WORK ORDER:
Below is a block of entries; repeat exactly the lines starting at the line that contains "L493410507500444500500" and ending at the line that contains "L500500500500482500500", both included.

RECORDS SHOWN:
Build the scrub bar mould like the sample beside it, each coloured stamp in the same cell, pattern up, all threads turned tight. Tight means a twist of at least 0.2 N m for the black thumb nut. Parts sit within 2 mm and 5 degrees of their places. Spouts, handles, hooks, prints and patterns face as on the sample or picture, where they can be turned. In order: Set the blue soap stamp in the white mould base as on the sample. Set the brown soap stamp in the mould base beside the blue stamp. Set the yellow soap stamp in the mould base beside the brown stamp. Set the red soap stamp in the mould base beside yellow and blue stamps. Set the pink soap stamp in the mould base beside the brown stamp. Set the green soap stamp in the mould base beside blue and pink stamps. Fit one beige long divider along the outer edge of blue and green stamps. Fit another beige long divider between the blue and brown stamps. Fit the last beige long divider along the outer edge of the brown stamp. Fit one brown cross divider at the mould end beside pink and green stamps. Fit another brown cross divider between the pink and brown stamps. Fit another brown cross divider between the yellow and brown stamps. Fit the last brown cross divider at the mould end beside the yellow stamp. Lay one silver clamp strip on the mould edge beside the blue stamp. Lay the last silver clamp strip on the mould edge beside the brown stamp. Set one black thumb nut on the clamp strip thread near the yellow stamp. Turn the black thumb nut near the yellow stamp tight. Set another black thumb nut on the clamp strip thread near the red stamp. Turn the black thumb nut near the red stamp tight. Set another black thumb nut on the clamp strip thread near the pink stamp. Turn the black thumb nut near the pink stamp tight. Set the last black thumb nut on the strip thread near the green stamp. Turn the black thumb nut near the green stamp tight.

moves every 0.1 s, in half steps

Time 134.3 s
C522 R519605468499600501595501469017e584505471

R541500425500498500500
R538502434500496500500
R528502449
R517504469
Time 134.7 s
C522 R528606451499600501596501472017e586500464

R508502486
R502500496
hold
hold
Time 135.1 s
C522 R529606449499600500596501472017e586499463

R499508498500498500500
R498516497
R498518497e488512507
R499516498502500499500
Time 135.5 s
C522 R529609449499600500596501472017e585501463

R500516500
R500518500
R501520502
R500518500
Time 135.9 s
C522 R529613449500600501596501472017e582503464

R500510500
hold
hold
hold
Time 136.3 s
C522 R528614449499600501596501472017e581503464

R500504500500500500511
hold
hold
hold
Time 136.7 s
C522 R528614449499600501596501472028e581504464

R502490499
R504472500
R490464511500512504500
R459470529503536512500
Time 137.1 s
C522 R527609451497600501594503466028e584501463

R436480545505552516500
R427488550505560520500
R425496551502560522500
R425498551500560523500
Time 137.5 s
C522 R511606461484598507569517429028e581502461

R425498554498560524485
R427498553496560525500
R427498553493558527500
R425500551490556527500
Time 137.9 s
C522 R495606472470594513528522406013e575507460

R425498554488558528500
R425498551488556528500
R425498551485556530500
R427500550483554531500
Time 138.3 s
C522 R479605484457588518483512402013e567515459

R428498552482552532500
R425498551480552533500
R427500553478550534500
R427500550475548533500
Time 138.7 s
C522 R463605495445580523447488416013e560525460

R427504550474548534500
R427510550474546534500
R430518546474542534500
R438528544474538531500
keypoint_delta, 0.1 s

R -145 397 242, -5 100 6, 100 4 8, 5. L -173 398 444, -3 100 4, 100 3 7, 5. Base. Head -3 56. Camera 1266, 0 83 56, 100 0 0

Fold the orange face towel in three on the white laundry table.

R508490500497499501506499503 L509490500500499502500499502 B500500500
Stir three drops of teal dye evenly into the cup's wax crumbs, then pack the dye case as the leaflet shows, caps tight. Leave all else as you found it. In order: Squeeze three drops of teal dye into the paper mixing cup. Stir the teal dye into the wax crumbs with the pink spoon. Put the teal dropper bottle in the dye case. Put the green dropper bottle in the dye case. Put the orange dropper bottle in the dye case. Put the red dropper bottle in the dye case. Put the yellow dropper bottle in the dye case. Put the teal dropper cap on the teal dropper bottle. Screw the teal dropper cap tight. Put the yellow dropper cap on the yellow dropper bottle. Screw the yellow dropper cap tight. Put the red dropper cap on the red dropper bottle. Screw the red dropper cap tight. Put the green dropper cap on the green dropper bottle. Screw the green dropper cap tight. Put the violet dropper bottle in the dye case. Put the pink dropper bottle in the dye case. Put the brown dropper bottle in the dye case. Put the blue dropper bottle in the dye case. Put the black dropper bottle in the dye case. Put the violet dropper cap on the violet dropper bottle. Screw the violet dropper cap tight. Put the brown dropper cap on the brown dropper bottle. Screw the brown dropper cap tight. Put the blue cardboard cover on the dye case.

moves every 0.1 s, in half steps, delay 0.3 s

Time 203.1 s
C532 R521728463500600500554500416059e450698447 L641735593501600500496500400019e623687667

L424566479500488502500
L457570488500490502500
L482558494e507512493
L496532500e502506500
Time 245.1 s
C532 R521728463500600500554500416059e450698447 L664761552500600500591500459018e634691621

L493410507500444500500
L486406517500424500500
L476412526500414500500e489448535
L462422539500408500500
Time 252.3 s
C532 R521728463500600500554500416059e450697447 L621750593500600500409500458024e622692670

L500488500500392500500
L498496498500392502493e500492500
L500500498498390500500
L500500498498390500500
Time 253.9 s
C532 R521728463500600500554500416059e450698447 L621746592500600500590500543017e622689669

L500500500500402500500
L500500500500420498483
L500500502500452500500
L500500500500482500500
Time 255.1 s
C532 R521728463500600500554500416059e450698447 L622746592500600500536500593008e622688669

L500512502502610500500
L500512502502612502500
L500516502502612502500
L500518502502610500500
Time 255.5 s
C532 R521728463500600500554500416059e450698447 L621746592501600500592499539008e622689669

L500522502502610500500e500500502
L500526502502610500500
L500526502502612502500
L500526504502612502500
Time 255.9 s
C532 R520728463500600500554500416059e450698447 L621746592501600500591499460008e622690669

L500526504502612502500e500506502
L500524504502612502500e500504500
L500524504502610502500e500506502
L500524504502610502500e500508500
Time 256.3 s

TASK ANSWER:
L493410507500444500500
L486406517500424500500
L476412526500414500500e489448535
L462422539500408500500
Time 252.3 s
C532 R521728463500600500554500416059e450697447 L621750593500600500409500458024e622692670

L500488500500392500500
L498496498500392502493e500492500
L500500498498390500500
L500500498498390500500
Time 253.9 s
C532 R521728463500600500554500416059e450698447 L621746592500600500590500543017e622689669

L500500500500402500500
L500500500500420498483
L500500502500452500500
L500500500500482500500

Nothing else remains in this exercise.